Un amore sconvolgente
 
 
 
-L’impatto con l’auto è stato forte. È stata una fortuna che un medico fosse in zona, altrimenti…- il dottore si bloccò, mostrandoci un’espressione addolorata.
Maledetta moto.
-Altrimenti?- lo incalzò la madre di Tadashi.
-Avrebbe perso molto sangue e il suo cuore avrebbe iniziato a battere sempre più lentamente, fino a fermarsi- spiegò tutto d’un fiato. -Per non parlare del terribile dolore che avrebbe provato nel tentare di respirare-
Maledetta auto.
Neanche mi accorsi della mano della sig. Karino che stringeva la mia, con gli occhi pieni di lacrime.
-E… E ora?- chiesi, nonostante avessi una paura tremenda.
-Il primario lo sta operando. Non mentirò, il ragazzo non è messo per niente bene- prese in mano le radiografie e le osservò con attenzione. -Ci sono varie ossa rotte e molte altre fratturate. Fortunatamente il casco ha protetto il cervello, che non ha riportato alcuna lesione-
Sospirai, almeno una buona notizia c’era. Tuttavia un velo d’inquietudine e insicurezza si fece largo in me, stringendo quindi di rimando la mano della signora al mio fianco.

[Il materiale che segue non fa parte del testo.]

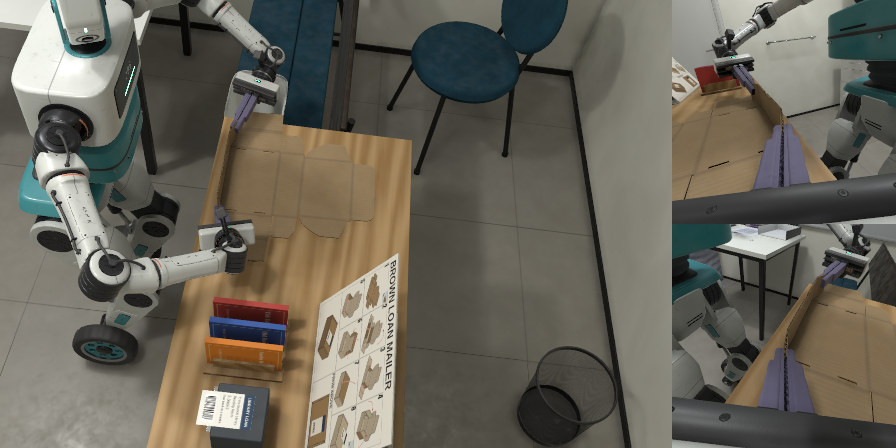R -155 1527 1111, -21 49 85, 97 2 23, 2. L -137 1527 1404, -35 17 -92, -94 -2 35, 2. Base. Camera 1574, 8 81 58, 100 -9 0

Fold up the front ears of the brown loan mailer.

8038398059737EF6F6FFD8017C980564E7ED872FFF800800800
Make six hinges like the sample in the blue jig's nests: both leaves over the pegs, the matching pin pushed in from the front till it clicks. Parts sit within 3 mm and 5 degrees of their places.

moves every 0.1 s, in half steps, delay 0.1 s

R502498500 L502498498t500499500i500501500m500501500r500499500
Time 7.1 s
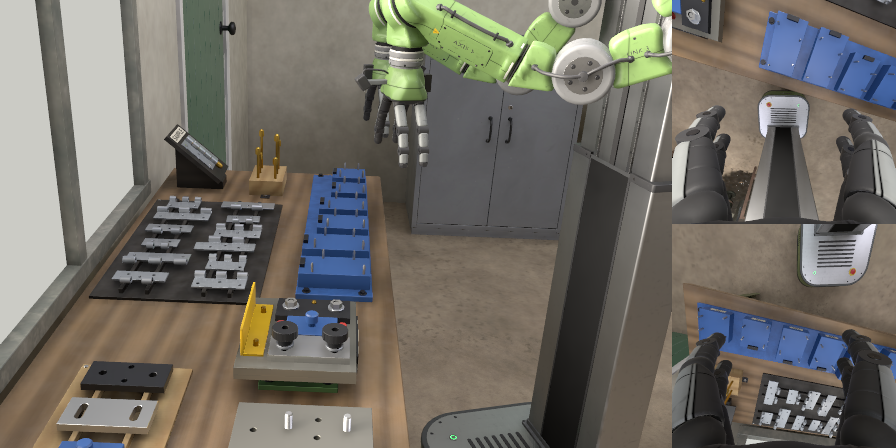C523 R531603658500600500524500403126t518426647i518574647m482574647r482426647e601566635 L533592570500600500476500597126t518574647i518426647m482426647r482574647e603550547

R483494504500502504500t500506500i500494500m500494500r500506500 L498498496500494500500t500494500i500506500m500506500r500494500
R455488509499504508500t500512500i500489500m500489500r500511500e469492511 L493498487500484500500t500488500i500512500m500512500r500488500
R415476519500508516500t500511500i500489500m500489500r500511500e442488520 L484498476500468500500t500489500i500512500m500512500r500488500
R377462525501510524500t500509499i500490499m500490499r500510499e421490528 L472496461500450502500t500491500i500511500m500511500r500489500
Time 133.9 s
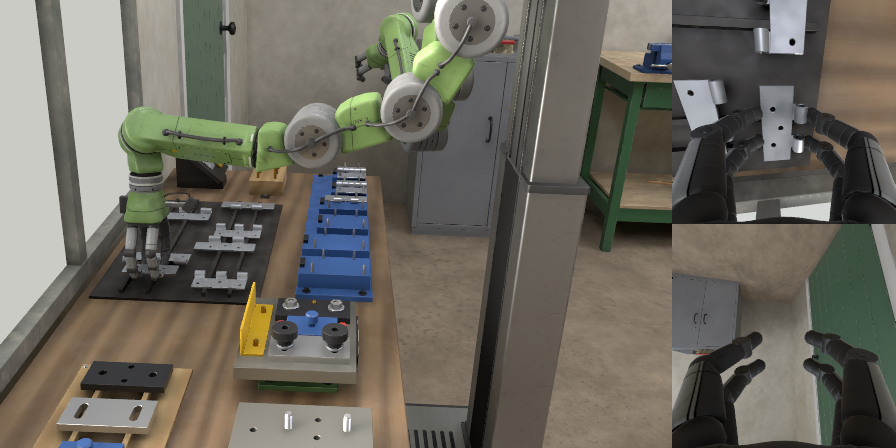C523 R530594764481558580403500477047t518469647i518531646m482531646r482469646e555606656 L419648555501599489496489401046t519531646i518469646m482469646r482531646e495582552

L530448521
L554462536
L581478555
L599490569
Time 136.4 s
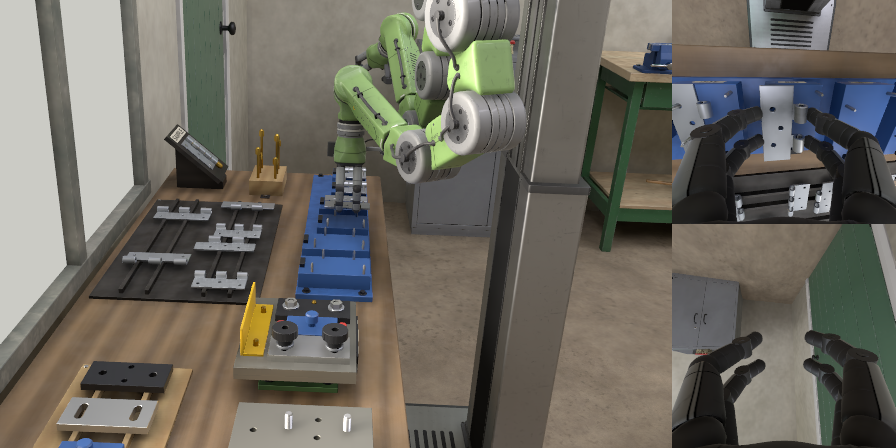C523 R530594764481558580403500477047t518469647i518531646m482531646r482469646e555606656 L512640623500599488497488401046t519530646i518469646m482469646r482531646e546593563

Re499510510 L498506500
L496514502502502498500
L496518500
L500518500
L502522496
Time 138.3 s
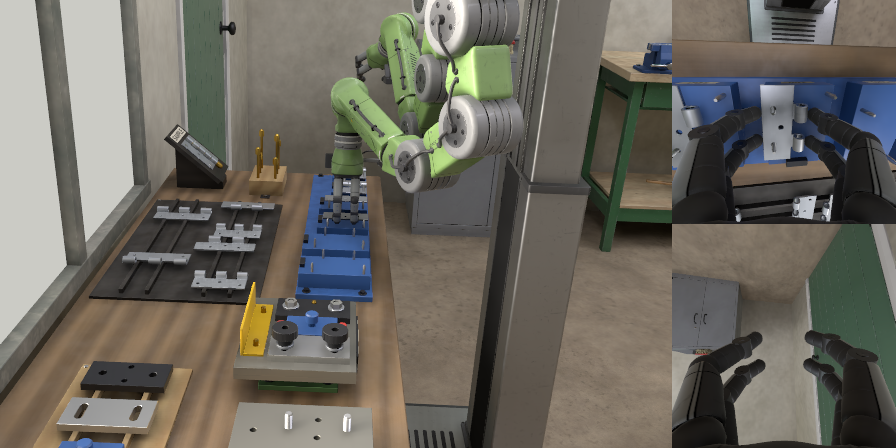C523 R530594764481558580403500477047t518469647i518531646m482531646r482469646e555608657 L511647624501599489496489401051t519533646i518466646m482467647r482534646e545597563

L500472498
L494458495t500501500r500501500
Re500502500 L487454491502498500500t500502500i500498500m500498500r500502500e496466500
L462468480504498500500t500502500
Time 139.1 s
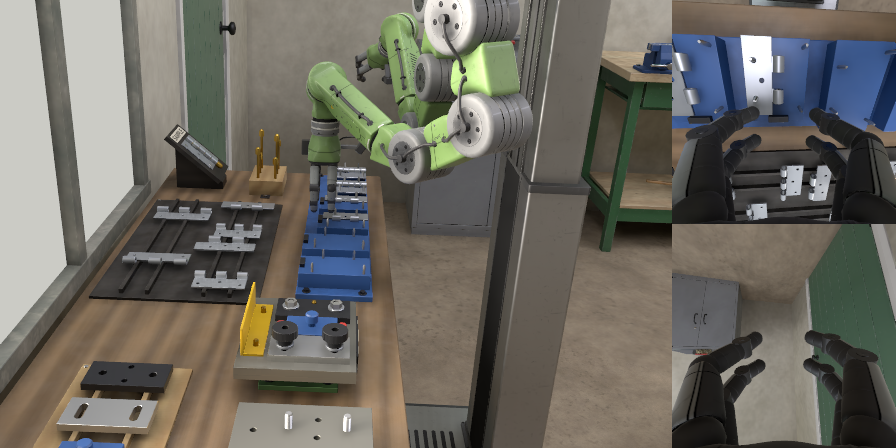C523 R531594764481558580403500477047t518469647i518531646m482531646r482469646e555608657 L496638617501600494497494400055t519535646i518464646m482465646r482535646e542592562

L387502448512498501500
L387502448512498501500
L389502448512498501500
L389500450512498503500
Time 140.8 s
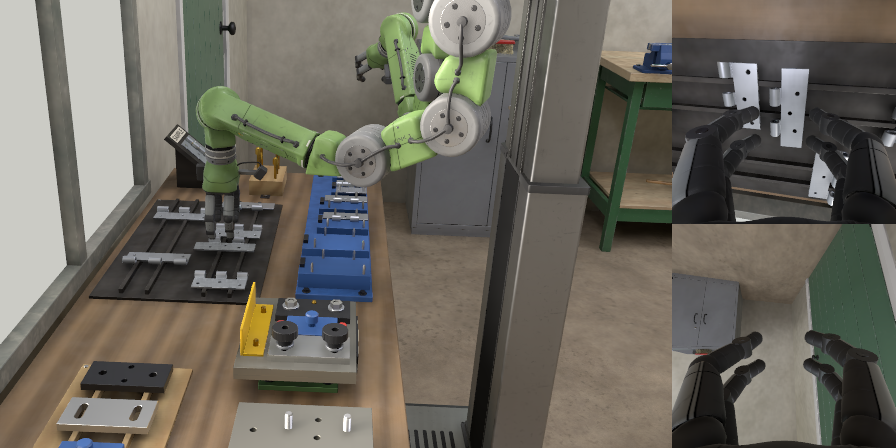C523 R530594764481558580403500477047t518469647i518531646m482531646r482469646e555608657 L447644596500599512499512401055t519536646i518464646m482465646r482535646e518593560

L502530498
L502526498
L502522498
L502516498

-Un’infermiera arriverà a informarvi il prima possibile- disse il dottore prima di lasciarci sole.
-Se la caverà- sussurrò. -Deve farcela…- mentre altre lacrime le rigavano le guance.

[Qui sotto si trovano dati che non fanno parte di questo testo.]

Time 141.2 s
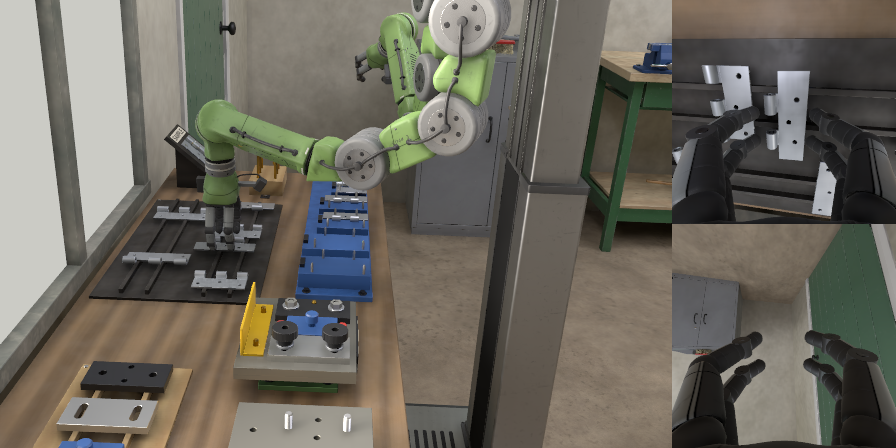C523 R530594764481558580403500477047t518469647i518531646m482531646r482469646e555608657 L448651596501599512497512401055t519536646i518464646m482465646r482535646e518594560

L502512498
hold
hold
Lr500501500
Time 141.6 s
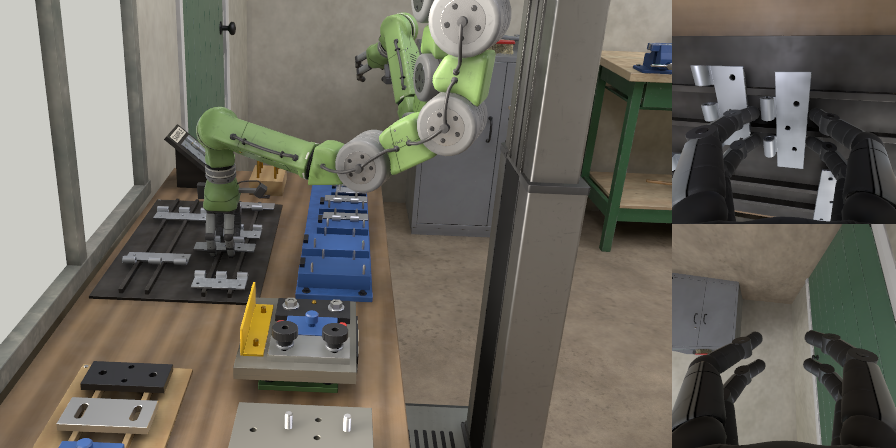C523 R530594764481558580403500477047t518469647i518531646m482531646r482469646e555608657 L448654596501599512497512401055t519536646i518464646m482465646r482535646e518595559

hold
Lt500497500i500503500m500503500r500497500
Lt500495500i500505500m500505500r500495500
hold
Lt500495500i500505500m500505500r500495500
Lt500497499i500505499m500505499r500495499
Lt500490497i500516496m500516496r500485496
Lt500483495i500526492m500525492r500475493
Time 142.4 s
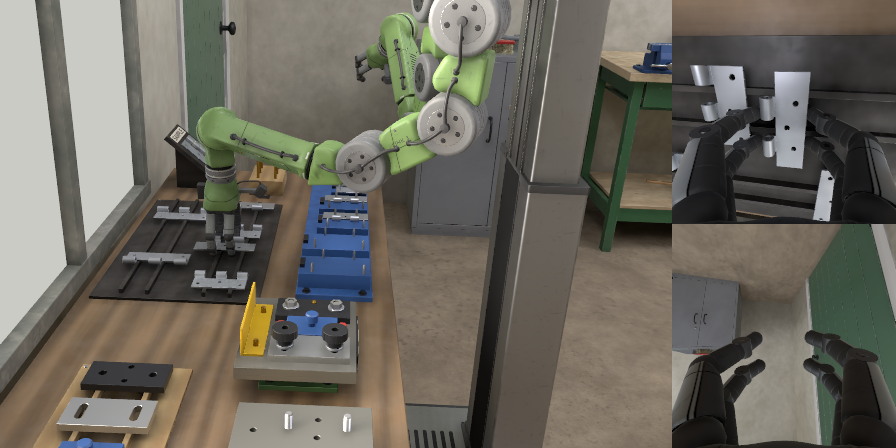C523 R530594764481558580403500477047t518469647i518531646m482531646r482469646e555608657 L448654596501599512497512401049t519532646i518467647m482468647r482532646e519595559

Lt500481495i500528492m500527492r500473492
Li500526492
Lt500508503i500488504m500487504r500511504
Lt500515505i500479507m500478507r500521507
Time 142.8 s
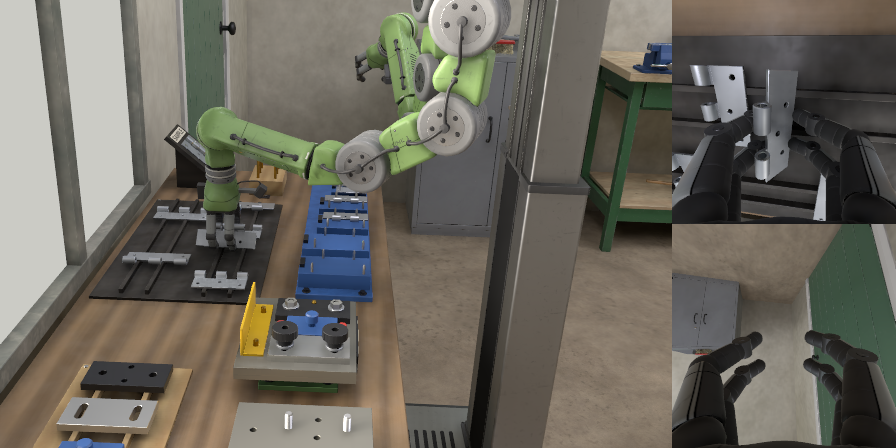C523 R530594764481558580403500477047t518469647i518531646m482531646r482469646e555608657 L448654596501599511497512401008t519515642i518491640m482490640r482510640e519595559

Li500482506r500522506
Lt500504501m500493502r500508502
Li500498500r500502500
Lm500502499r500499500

Le consigliai di sedersi per tranquillizzarsi e le presi qualcosa da bere. Dopo una buona mezz’ora s’addormentò e io, finalmente libera di sfogarmi, piansi silenziosamente. Premetti con forza le mani sul mio viso, maledicendo mentalmente quell’uomo che si era messo alla guida di un’auto completamente ubriaco. Lui aveva ottenuto solo un’ingessatura al braccio, mentre Tadashi era in fin di vita.
Il mio Tadashi.
Non lo avrei più sentito ridere di fronte ai litigi di Hikari e Kei.
Non lo avrei più sentito parlare mentre preparavo lo spuntino per la S.A.

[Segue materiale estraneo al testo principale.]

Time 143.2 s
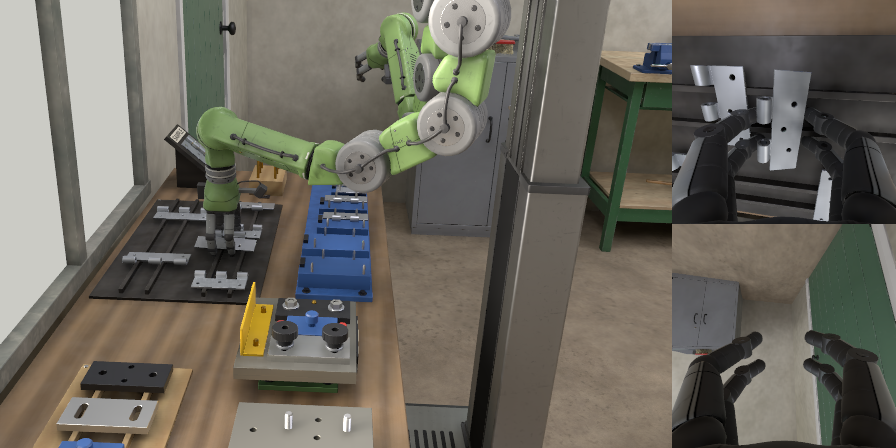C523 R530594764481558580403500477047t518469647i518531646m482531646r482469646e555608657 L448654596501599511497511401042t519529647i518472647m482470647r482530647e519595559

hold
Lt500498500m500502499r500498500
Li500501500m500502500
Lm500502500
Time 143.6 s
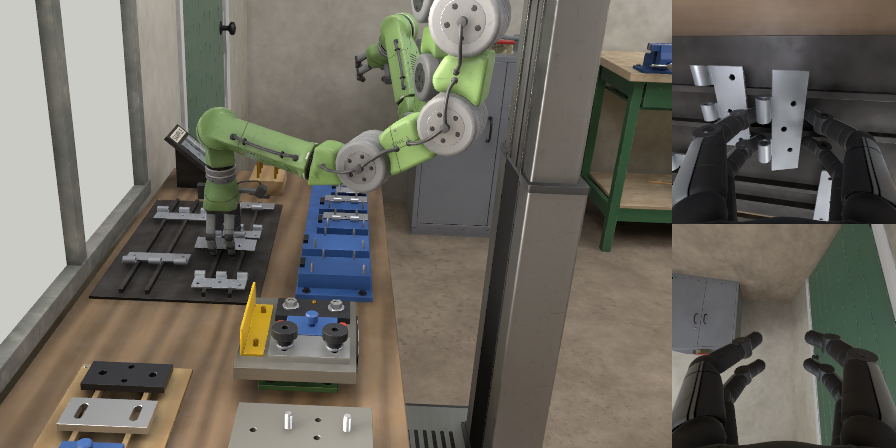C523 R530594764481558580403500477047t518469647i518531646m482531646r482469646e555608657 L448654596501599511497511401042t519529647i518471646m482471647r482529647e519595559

Non lo avrei più sentito sussurrarmi tutte quelle cose dolci che adoravo.
Avrei avuto solo silenzio.
Sobbalzai quando il cellulare prese a squillare, quindi velocemente risposi.
-Sì…?-
-Akira! Che è successo? Perché tu e Tadashi siete spariti?- chiese Hikari preoccupata.
La sig. Karino mormorò il nome di suo figlio nel sonno, quindi mi allontanai asciugandomi le guance.
Giusto. Lei non sa nulla dell’incidente.
-Tadashi…- iniziai, ma un singhiozzo mi bloccò e ricominciai a piangere disperata.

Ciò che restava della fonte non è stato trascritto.